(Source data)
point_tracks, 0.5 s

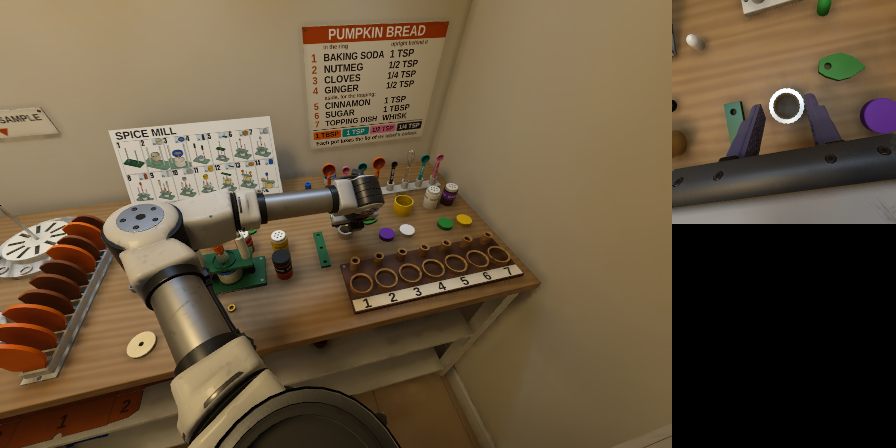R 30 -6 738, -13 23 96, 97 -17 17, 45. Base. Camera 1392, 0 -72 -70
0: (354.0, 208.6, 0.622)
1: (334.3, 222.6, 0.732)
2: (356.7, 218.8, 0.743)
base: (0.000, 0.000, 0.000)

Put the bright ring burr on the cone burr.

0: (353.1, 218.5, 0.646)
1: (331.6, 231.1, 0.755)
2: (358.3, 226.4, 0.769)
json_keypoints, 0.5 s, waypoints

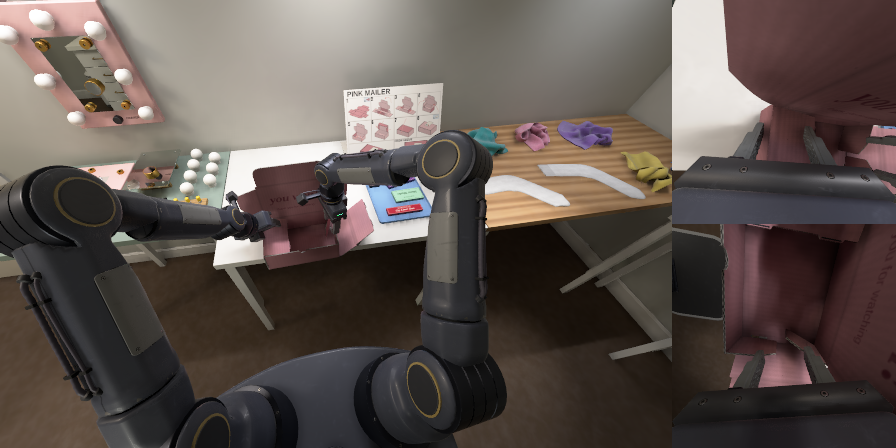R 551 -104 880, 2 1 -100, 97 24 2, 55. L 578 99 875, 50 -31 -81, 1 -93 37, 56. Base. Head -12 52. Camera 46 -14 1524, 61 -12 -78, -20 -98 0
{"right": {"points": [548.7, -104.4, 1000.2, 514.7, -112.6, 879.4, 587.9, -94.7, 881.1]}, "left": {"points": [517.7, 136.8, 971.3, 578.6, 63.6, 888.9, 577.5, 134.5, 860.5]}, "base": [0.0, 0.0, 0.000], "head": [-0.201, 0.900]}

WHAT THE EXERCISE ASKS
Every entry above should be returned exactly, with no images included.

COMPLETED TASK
point_tracks, 0.5 s

R 30 -6 738, -13 23 96, 97 -17 17, 45. Base. Camera 1392, 0 -72 -70
0: (354.0, 208.6, 0.622)
1: (334.3, 222.6, 0.732)
2: (356.7, 218.8, 0.743)
base: (0.000, 0.000, 0.000)

Put the bright ring burr on the cone burr.

0: (353.1, 218.5, 0.646)
1: (331.6, 231.1, 0.755)
2: (358.3, 226.4, 0.769)
json_keypoints, 0.5 s, waypoints

R 551 -104 880, 2 1 -100, 97 24 2, 55. L 578 99 875, 50 -31 -81, 1 -93 37, 56. Base. Head -12 52. Camera 46 -14 1524, 61 -12 -78, -20 -98 0
{"right": {"points": [548.7, -104.4, 1000.2, 514.7, -112.6, 879.4, 587.9, -94.7, 881.1]}, "left": {"points": [517.7, 136.8, 971.3, 578.6, 63.6, 888.9, 577.5, 134.5, 860.5]}, "base": [0.0, 0.0, 0.000], "head": [-0.201, 0.900]}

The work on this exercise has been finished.